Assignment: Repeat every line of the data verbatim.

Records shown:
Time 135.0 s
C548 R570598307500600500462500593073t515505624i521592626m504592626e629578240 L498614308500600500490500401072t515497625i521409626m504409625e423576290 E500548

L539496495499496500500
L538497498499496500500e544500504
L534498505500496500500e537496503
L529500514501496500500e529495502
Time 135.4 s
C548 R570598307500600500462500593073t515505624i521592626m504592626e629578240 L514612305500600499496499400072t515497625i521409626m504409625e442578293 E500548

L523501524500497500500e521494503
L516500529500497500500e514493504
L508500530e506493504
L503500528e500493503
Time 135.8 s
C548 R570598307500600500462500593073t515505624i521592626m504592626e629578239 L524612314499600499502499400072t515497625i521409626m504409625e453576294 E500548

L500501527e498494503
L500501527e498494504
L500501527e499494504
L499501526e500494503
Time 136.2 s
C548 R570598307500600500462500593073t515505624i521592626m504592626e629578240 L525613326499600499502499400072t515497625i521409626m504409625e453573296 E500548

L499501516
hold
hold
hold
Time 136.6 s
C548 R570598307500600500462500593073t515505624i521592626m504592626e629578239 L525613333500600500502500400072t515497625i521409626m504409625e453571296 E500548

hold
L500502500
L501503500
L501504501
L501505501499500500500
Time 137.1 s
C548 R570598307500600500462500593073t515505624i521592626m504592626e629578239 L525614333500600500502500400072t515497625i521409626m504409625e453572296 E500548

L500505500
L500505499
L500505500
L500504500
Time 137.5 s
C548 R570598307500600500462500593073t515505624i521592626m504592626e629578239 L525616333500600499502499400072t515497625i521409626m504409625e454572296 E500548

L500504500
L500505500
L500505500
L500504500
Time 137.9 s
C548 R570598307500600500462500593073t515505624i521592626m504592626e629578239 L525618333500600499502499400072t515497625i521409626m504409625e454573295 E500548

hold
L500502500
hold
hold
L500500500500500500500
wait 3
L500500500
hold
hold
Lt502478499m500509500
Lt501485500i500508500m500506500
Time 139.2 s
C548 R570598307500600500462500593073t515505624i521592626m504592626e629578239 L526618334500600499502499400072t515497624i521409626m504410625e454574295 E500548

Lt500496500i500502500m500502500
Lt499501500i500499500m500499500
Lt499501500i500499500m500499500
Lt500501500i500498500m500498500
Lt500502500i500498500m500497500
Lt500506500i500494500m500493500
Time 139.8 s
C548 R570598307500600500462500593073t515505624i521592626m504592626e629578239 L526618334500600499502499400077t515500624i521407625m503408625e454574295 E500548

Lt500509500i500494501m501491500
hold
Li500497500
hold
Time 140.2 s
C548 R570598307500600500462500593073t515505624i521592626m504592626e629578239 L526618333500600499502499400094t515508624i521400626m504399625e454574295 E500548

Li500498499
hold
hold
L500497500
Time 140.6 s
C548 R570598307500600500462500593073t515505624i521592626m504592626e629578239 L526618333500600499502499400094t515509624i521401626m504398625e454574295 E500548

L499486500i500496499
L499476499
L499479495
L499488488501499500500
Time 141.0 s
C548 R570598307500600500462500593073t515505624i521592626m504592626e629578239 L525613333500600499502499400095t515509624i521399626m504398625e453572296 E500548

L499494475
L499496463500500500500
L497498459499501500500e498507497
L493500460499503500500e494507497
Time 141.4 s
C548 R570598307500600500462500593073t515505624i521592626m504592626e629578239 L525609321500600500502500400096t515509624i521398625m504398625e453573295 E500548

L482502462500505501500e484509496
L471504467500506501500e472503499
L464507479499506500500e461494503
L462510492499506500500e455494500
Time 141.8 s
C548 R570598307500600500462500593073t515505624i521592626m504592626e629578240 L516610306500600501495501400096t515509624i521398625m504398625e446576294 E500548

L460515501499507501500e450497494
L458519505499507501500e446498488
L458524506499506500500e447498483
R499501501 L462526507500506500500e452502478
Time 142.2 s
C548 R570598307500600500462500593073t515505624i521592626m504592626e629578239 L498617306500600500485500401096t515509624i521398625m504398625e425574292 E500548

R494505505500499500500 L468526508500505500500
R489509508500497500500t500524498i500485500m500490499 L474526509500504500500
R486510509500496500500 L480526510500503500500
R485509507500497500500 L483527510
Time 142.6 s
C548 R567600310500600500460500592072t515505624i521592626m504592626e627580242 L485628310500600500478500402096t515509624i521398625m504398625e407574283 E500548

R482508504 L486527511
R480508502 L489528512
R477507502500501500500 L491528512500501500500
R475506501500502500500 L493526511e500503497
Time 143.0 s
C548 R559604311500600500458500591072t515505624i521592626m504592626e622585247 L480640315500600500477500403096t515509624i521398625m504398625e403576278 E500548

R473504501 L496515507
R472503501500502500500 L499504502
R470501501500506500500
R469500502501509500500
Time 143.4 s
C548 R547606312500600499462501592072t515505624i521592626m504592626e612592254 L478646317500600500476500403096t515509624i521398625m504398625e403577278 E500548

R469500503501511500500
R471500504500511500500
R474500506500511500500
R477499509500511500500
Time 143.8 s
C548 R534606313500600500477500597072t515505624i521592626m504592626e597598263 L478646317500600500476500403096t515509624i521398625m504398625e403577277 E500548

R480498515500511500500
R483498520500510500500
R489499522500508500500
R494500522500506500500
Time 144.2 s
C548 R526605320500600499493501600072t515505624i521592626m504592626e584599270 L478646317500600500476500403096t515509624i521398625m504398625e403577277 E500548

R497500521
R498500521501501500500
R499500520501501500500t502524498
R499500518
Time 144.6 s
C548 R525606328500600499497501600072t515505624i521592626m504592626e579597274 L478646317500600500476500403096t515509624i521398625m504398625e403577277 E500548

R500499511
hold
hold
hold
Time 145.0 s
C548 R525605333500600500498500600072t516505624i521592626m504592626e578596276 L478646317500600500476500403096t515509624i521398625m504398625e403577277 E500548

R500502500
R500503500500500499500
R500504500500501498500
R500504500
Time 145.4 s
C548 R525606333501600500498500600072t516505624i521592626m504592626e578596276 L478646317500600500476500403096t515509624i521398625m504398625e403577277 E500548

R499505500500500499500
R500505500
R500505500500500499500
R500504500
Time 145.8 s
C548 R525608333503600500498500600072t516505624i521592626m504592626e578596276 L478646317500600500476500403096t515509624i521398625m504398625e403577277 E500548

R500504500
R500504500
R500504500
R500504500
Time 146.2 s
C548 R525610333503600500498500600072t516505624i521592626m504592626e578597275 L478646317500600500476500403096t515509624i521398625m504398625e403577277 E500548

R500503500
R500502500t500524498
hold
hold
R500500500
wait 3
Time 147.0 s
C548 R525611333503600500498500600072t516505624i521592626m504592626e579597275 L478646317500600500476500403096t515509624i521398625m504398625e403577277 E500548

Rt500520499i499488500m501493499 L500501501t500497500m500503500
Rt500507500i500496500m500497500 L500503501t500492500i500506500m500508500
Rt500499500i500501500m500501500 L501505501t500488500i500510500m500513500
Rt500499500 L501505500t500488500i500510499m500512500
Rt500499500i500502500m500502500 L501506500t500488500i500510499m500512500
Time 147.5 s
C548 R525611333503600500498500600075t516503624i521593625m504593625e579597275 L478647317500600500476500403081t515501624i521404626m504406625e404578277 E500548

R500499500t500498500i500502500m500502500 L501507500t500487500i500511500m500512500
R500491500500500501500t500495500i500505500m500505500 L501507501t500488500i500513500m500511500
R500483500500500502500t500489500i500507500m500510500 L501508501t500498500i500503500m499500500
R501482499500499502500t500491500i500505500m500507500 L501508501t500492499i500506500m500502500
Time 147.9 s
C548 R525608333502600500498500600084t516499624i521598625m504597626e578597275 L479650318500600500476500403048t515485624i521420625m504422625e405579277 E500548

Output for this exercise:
Time 135.0 s
C548 R570598307500600500462500593073t515505624i521592626m504592626e629578240 L498614308500600500490500401072t515497625i521409626m504409625e423576290 E500548

L539496495499496500500
L538497498499496500500e544500504
L534498505500496500500e537496503
L529500514501496500500e529495502
Time 135.4 s
C548 R570598307500600500462500593073t515505624i521592626m504592626e629578240 L514612305500600499496499400072t515497625i521409626m504409625e442578293 E500548

L523501524500497500500e521494503
L516500529500497500500e514493504
L508500530e506493504
L503500528e500493503
Time 135.8 s
C548 R570598307500600500462500593073t515505624i521592626m504592626e629578239 L524612314499600499502499400072t515497625i521409626m504409625e453576294 E500548

L500501527e498494503
L500501527e498494504
L500501527e499494504
L499501526e500494503
Time 136.2 s
C548 R570598307500600500462500593073t515505624i521592626m504592626e629578240 L525613326499600499502499400072t515497625i521409626m504409625e453573296 E500548

L499501516
hold
hold
hold
Time 136.6 s
C548 R570598307500600500462500593073t515505624i521592626m504592626e629578239 L525613333500600500502500400072t515497625i521409626m504409625e453571296 E500548

hold
L500502500
L501503500
L501504501
L501505501499500500500
Time 137.1 s
C548 R570598307500600500462500593073t515505624i521592626m504592626e629578239 L525614333500600500502500400072t515497625i521409626m504409625e453572296 E500548

L500505500
L500505499
L500505500
L500504500
Time 137.5 s
C548 R570598307500600500462500593073t515505624i521592626m504592626e629578239 L525616333500600499502499400072t515497625i521409626m504409625e454572296 E500548

L500504500
L500505500
L500505500
L500504500
Time 137.9 s
C548 R570598307500600500462500593073t515505624i521592626m504592626e629578239 L525618333500600499502499400072t515497625i521409626m504409625e454573295 E500548

hold
L500502500
hold
hold
L500500500500500500500
wait 3
L500500500
hold
hold
Lt502478499m500509500
Lt501485500i500508500m500506500
Time 139.2 s
C548 R570598307500600500462500593073t515505624i521592626m504592626e629578239 L526618334500600499502499400072t515497624i521409626m504410625e454574295 E500548

Lt500496500i500502500m500502500
Lt499501500i500499500m500499500
Lt499501500i500499500m500499500
Lt500501500i500498500m500498500
Lt500502500i500498500m500497500
Lt500506500i500494500m500493500
Time 139.8 s
C548 R570598307500600500462500593073t515505624i521592626m504592626e629578239 L526618334500600499502499400077t515500624i521407625m503408625e454574295 E500548

Lt500509500i500494501m501491500
hold
Li500497500
hold
Time 140.2 s
C548 R570598307500600500462500593073t515505624i521592626m504592626e629578239 L526618333500600499502499400094t515508624i521400626m504399625e454574295 E500548

Li500498499
hold
hold
L500497500
Time 140.6 s
C548 R570598307500600500462500593073t515505624i521592626m504592626e629578239 L526618333500600499502499400094t515509624i521401626m504398625e454574295 E500548

L499486500i500496499
L499476499
L499479495
L499488488501499500500
Time 141.0 s
C548 R570598307500600500462500593073t515505624i521592626m504592626e629578239 L525613333500600499502499400095t515509624i521399626m504398625e453572296 E500548

L499494475
L499496463500500500500
L497498459499501500500e498507497
L493500460499503500500e494507497
Time 141.4 s
C548 R570598307500600500462500593073t515505624i521592626m504592626e629578239 L525609321500600500502500400096t515509624i521398625m504398625e453573295 E500548

L482502462500505501500e484509496
L471504467500506501500e472503499
L464507479499506500500e461494503
L462510492499506500500e455494500
Time 141.8 s
C548 R570598307500600500462500593073t515505624i521592626m504592626e629578240 L516610306500600501495501400096t515509624i521398625m504398625e446576294 E500548

L460515501499507501500e450497494
L458519505499507501500e446498488
L458524506499506500500e447498483
R499501501 L462526507500506500500e452502478
Time 142.2 s
C548 R570598307500600500462500593073t515505624i521592626m504592626e629578239 L498617306500600500485500401096t515509624i521398625m504398625e425574292 E500548

R494505505500499500500 L468526508500505500500
R489509508500497500500t500524498i500485500m500490499 L474526509500504500500
R486510509500496500500 L480526510500503500500
R485509507500497500500 L483527510
Time 142.6 s
C548 R567600310500600500460500592072t515505624i521592626m504592626e627580242 L485628310500600500478500402096t515509624i521398625m504398625e407574283 E500548

R482508504 L486527511
R480508502 L489528512
R477507502500501500500 L491528512500501500500
R475506501500502500500 L493526511e500503497
Time 143.0 s
C548 R559604311500600500458500591072t515505624i521592626m504592626e622585247 L480640315500600500477500403096t515509624i521398625m504398625e403576278 E500548

R473504501 L496515507
R472503501500502500500 L499504502
R470501501500506500500
R469500502501509500500
Time 143.4 s
C548 R547606312500600499462501592072t515505624i521592626m504592626e612592254 L478646317500600500476500403096t515509624i521398625m504398625e403577278 E500548

R469500503501511500500
R471500504500511500500
R474500506500511500500
R477499509500511500500
Time 143.8 s
C548 R534606313500600500477500597072t515505624i521592626m504592626e597598263 L478646317500600500476500403096t515509624i521398625m504398625e403577277 E500548

R480498515500511500500
R483498520500510500500
R489499522500508500500
R494500522500506500500
Time 144.2 s
C548 R526605320500600499493501600072t515505624i521592626m504592626e584599270 L478646317500600500476500403096t515509624i521398625m504398625e403577277 E500548

R497500521
R498500521501501500500
R499500520501501500500t502524498
R499500518
Time 144.6 s
C548 R525606328500600499497501600072t515505624i521592626m504592626e579597274 L478646317500600500476500403096t515509624i521398625m504398625e403577277 E500548

R500499511
hold
hold
hold
Time 145.0 s
C548 R525605333500600500498500600072t516505624i521592626m504592626e578596276 L478646317500600500476500403096t515509624i521398625m504398625e403577277 E500548

R500502500
R500503500500500499500
R500504500500501498500
R500504500
Time 145.4 s
C548 R525606333501600500498500600072t516505624i521592626m504592626e578596276 L478646317500600500476500403096t515509624i521398625m504398625e403577277 E500548

R499505500500500499500
R500505500
R500505500500500499500
R500504500
Time 145.8 s
C548 R525608333503600500498500600072t516505624i521592626m504592626e578596276 L478646317500600500476500403096t515509624i521398625m504398625e403577277 E500548

R500504500
R500504500
R500504500
R500504500
Time 146.2 s
C548 R525610333503600500498500600072t516505624i521592626m504592626e578597275 L478646317500600500476500403096t515509624i521398625m504398625e403577277 E500548

R500503500
R500502500t500524498
hold
hold
R500500500
wait 3
Time 147.0 s
C548 R525611333503600500498500600072t516505624i521592626m504592626e579597275 L478646317500600500476500403096t515509624i521398625m504398625e403577277 E500548

Rt500520499i499488500m501493499 L500501501t500497500m500503500
Rt500507500i500496500m500497500 L500503501t500492500i500506500m500508500
Rt500499500i500501500m500501500 L501505501t500488500i500510500m500513500
Rt500499500 L501505500t500488500i500510499m500512500
Rt500499500i500502500m500502500 L501506500t500488500i500510499m500512500
Time 147.5 s
C548 R525611333503600500498500600075t516503624i521593625m504593625e579597275 L478647317500600500476500403081t515501624i521404626m504406625e404578277 E500548

R500499500t500498500i500502500m500502500 L501507500t500487500i500511500m500512500
R500491500500500501500t500495500i500505500m500505500 L501507501t500488500i500513500m500511500
R500483500500500502500t500489500i500507500m500510500 L501508501t500498500i500503500m499500500
R501482499500499502500t500491500i500505500m500507500 L501508501t500492499i500506500m500502500
Time 147.9 s
C548 R525608333502600500498500600084t516499624i521598625m504597626e578597275 L479650318500600500476500403048t515485624i521420625m504422625e405579277 E500548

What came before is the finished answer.